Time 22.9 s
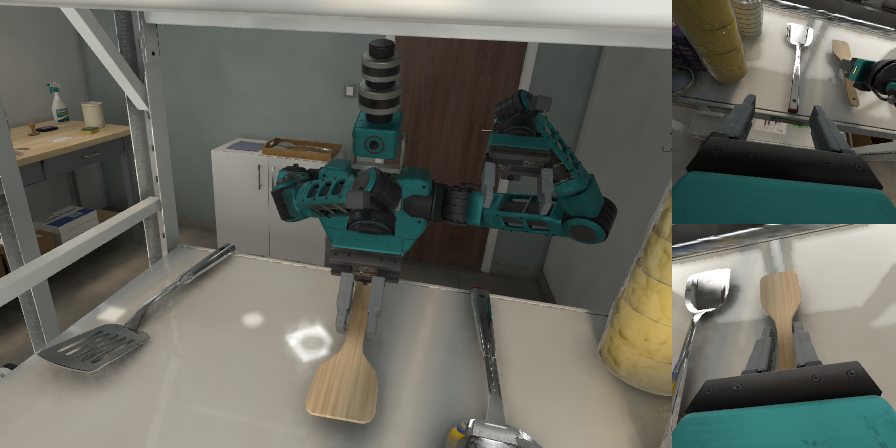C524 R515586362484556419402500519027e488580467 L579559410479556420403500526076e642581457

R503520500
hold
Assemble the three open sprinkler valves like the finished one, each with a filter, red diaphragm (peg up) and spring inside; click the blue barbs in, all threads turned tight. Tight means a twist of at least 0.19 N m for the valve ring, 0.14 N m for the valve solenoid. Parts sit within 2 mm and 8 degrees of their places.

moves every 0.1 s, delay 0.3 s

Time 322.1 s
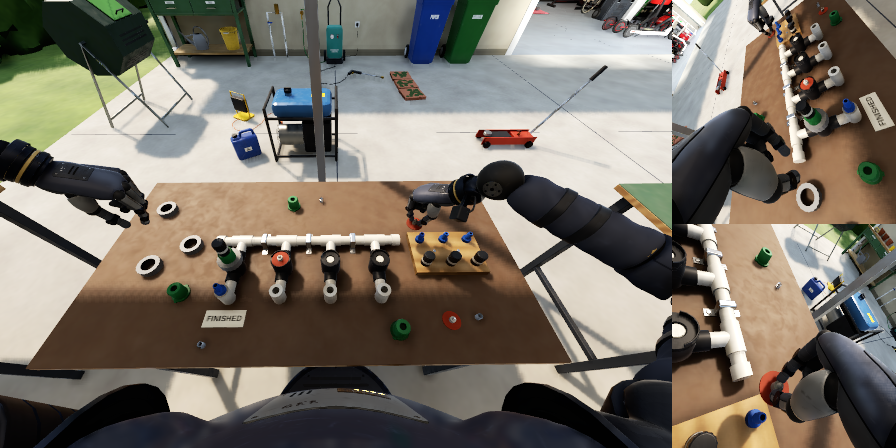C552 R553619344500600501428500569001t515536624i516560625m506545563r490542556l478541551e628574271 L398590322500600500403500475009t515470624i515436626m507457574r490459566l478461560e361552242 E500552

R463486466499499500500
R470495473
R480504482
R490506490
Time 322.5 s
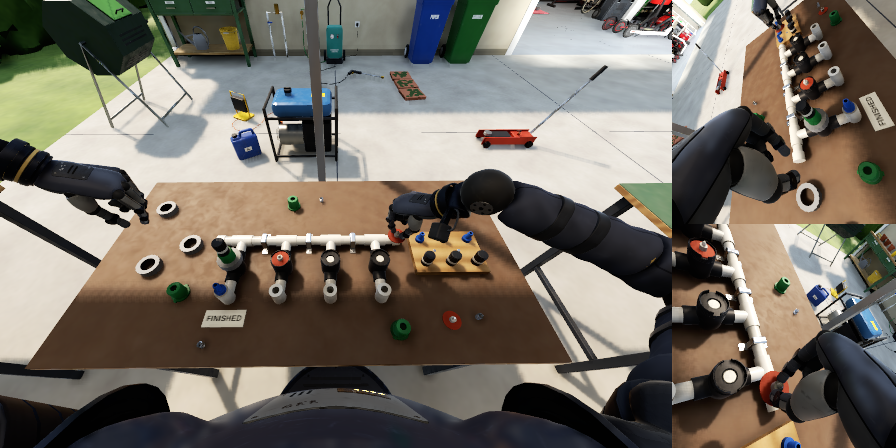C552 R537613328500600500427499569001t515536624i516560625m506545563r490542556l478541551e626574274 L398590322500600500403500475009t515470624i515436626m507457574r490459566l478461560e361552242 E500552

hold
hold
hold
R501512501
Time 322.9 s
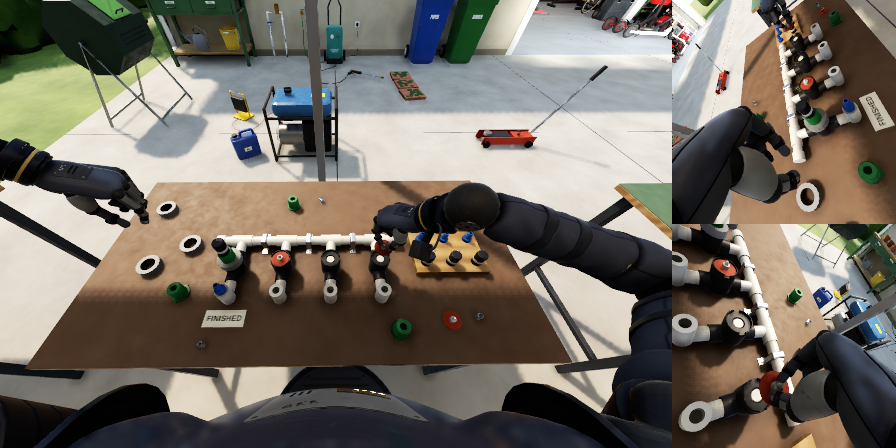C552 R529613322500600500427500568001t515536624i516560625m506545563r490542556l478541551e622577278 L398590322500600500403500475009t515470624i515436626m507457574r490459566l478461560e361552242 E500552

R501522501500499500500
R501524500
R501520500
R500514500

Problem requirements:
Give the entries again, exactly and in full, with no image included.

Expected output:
Time 22.9 s
C524 R515586362484556419402500519027e488580467 L579559410479556420403500526076e642581457

R503520500
hold
Assemble the three open sprinkler valves like the finished one, each with a filter, red diaphragm (peg up) and spring inside; click the blue barbs in, all threads turned tight. Tight means a twist of at least 0.19 N m for the valve ring, 0.14 N m for the valve solenoid. Parts sit within 2 mm and 8 degrees of their places.

moves every 0.1 s, delay 0.3 s

Time 322.1 s
C552 R553619344500600501428500569001t515536624i516560625m506545563r490542556l478541551e628574271 L398590322500600500403500475009t515470624i515436626m507457574r490459566l478461560e361552242 E500552

R463486466499499500500
R470495473
R480504482
R490506490
Time 322.5 s
C552 R537613328500600500427499569001t515536624i516560625m506545563r490542556l478541551e626574274 L398590322500600500403500475009t515470624i515436626m507457574r490459566l478461560e361552242 E500552

hold
hold
hold
R501512501
Time 322.9 s
C552 R529613322500600500427500568001t515536624i516560625m506545563r490542556l478541551e622577278 L398590322500600500403500475009t515470624i515436626m507457574r490459566l478461560e361552242 E500552

R501522501500499500500
R501524500
R501520500
R500514500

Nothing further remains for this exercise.